Adaptive neuro-fuzzy inference system (ANFIS) was developed in the 1990’s on the principles of the Takagi-Sugeno fuzzy inference system [16]. This method has been applied in several research areas with an excellent degree of accuracy; however, it has not been applied in in flammability studies. It is a hybrid analytical method, i.e., it combines the merits of the neural network and theories of fuzzy logic systems in its operation [17]. Each concept plays an important role in achieving the required result. While neural networks control the representation of information and the physical architecture, fuzzy logic systems imitate human reasoning and increase the model’s ability to manage uncertainty within the system [17]. ANFIS basically learns the features of a given data and alters the system parameters to suit the required error criterion of the system in order to generate an output. It utilizes less computing power with shorter training times and, therefore, serves as a suitable method for the prediction of flammability parameters [18,19].

In the current study, an MCC experiment was conducted with extruded polystyrene samples at heating rates ranging from 0.1 to 3.5 K s−1. This research explored the applicability of ANFIS in the prediction of HRC and THR derived from the experiment. The degree of accuracy was determined by comparing the root mean squared error (RMSE) criterion, the coefficient of correlation and the coefficient of determination. A comparative analysis was carried out with multiple linear regression and the feed-forward back propagation neural network to show the efficacy, accuracy and superiority of ANFIS. The modeling results obtained from this research will help validate the robustness of ANFIS and its continual usage in future flammability assessments.

2. Experimental Methods

2.1. Material

The flammability of pure extruded polystyrene (XPS) obtained from Zhengbang New Building Material Co.
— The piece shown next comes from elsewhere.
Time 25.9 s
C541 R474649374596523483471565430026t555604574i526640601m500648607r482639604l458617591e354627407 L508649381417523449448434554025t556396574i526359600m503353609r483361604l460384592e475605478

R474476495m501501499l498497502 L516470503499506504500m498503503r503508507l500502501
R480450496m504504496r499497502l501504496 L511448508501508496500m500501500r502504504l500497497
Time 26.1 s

Ltd. located at Zaozhuang, China was studied. The samples were cut from large boards of XPS into milligram sizes for the experiments. The Mettler AX-205 Analytical Semi Micro Balance Delta Range from Hamilton company in Reno, NV, US. The instrument has a readability of 0.01 mg and a weighing range of 81 g was used to weigh the samples. The material properties are listed in Table 1 [5,11].

Table 1

Properties of XPS.

Property	Value
Thermal conductivity/Wm−1 K−1	0.1316
Thermal diffusivity/m2 s−1	0.4201
Specific heat capacity/kJ g−1 K−1	1.34
LOI %	19.3
Density, ρ/kg m−3	52.6
Density of molten material, ρ/kg m−3	828

2.2. Microscale Combustion Calorimetry (MCC)
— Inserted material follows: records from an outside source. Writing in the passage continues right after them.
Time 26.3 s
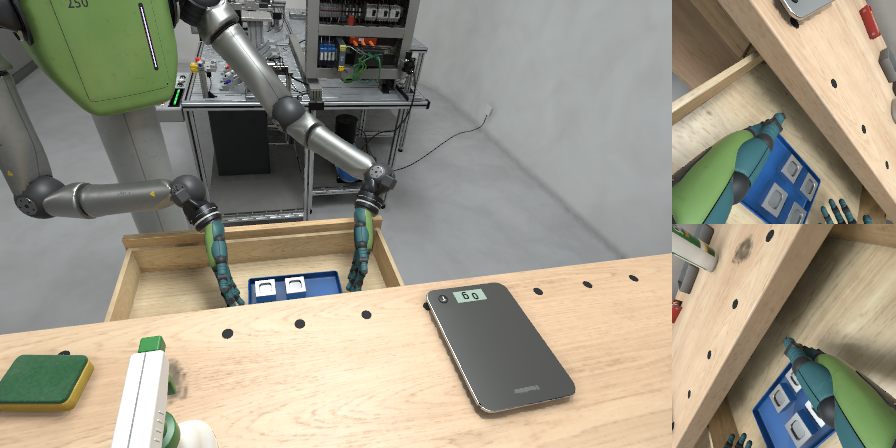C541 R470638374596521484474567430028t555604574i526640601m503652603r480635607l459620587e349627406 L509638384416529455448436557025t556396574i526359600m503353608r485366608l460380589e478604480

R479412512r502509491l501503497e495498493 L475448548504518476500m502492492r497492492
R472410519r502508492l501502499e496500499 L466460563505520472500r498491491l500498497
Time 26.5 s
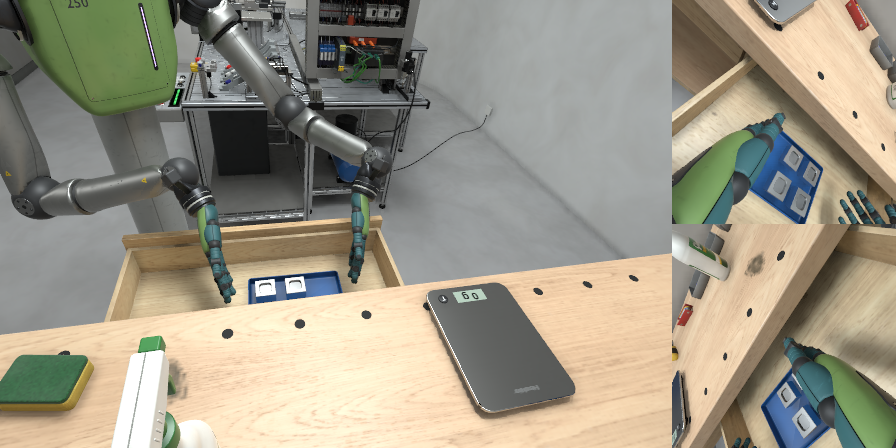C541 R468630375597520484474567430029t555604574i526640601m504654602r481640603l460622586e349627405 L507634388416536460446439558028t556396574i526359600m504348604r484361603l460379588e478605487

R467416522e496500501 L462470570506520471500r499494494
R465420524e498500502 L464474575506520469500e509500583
The MCC experiment took place at the VTT Technical research center of Finland in MCC-2 equipment from Govmark (Farmingdale, NY, US) Limited. According to standards in ASTM D7309-13 [20], the experimental procedure applied was in line with Method A. Milligram samples taken from extruded polystyrene boards were weighed and prepared for the MCC experiment. Samples of mass ranging from 1 to 4 mg were heated at a temperature of 75 to 600 °C in a pyrolyzer under heating rates ranging from 0.1 to 3.5 K s−1. The volatile pyrolysis products were removed from the pyrolyzer by nitrogen gas and were oxidized with excess oxygen at 900 °C in a tubular combustion furnace. Oxygen consumption calorimetry was applied for calculating the heat release rate from the volumetric flow rate and the oxygen concentration of the gases that flowed out of the combustor [6,13,14,20]. The samples were tested in three replicates and an average of the measured results was recorded. The samples were labelled as xps_1_0.1 representing the first sample tested under 0.1 K s−1, and so on. The heat release temperature, time to heat release and heat release rate were measured and recorded. HRC was obtained by dividing the specific heat release rate by the corresponding heating rate. Additionally, THR was calculated from the area under the specific heat release rate against time plots at a given heating rate.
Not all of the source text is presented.